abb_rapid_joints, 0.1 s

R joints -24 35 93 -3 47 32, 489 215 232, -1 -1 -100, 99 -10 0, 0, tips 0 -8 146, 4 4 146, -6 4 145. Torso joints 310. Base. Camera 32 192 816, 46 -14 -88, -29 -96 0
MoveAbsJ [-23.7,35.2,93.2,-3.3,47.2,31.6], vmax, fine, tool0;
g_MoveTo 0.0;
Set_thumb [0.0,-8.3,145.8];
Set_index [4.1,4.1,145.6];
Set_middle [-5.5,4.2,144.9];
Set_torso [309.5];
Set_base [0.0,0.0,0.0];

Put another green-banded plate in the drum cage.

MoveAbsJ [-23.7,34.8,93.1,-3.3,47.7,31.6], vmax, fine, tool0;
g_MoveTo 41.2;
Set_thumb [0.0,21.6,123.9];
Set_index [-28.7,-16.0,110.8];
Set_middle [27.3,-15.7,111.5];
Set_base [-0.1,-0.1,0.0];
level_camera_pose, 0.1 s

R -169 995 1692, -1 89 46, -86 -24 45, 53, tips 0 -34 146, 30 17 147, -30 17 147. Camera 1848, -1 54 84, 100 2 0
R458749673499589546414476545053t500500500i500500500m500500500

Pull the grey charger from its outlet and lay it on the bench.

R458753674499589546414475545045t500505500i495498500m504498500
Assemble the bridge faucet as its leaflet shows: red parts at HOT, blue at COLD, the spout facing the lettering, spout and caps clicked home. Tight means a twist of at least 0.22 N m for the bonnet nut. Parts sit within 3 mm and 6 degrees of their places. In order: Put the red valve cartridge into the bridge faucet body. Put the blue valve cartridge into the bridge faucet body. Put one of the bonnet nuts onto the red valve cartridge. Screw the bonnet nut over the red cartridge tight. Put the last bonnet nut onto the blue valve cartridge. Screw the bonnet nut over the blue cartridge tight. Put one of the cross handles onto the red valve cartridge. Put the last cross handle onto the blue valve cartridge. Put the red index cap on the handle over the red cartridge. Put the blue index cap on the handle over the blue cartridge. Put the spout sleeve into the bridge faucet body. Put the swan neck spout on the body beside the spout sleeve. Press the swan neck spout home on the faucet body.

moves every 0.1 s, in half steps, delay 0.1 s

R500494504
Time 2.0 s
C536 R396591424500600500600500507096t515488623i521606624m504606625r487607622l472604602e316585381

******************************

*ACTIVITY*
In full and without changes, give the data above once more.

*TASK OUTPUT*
abb_rapid_joints, 0.1 s

R joints -24 35 93 -3 47 32, 489 215 232, -1 -1 -100, 99 -10 0, 0, tips 0 -8 146, 4 4 146, -6 4 145. Torso joints 310. Base. Camera 32 192 816, 46 -14 -88, -29 -96 0
MoveAbsJ [-23.7,35.2,93.2,-3.3,47.2,31.6], vmax, fine, tool0;
g_MoveTo 0.0;
Set_thumb [0.0,-8.3,145.8];
Set_index [4.1,4.1,145.6];
Set_middle [-5.5,4.2,144.9];
Set_torso [309.5];
Set_base [0.0,0.0,0.0];

Put another green-banded plate in the drum cage.

MoveAbsJ [-23.7,34.8,93.1,-3.3,47.7,31.6], vmax, fine, tool0;
g_MoveTo 41.2;
Set_thumb [0.0,21.6,123.9];
Set_index [-28.7,-16.0,110.8];
Set_middle [27.3,-15.7,111.5];
Set_base [-0.1,-0.1,0.0];
level_camera_pose, 0.1 s

R -169 995 1692, -1 89 46, -86 -24 45, 53, tips 0 -34 146, 30 17 147, -30 17 147. Camera 1848, -1 54 84, 100 2 0
R458749673499589546414476545053t500500500i500500500m500500500

Pull the grey charger from its outlet and lay it on the bench.

R458753674499589546414475545045t500505500i495498500m504498500
Assemble the bridge faucet as its leaflet shows: red parts at HOT, blue at COLD, the spout facing the lettering, spout and caps clicked home. Tight means a twist of at least 0.22 N m for the bonnet nut. Parts sit within 3 mm and 6 degrees of their places. In order: Put the red valve cartridge into the bridge faucet body. Put the blue valve cartridge into the bridge faucet body. Put one of the bonnet nuts onto the red valve cartridge. Screw the bonnet nut over the red cartridge tight. Put the last bonnet nut onto the blue valve cartridge. Screw the bonnet nut over the blue cartridge tight. Put one of the cross handles onto the red valve cartridge. Put the last cross handle onto the blue valve cartridge. Put the red index cap on the handle over the red cartridge. Put the blue index cap on the handle over the blue cartridge. Put the spout sleeve into the bridge faucet body. Put the swan neck spout on the body beside the spout sleeve. Press the swan neck spout home on the faucet body.

moves every 0.1 s, in half steps, delay 0.1 s

R500494504
Time 2.0 s
C536 R396591424500600500600500507096t515488623i521606624m504606625r487607622l472604602e316585381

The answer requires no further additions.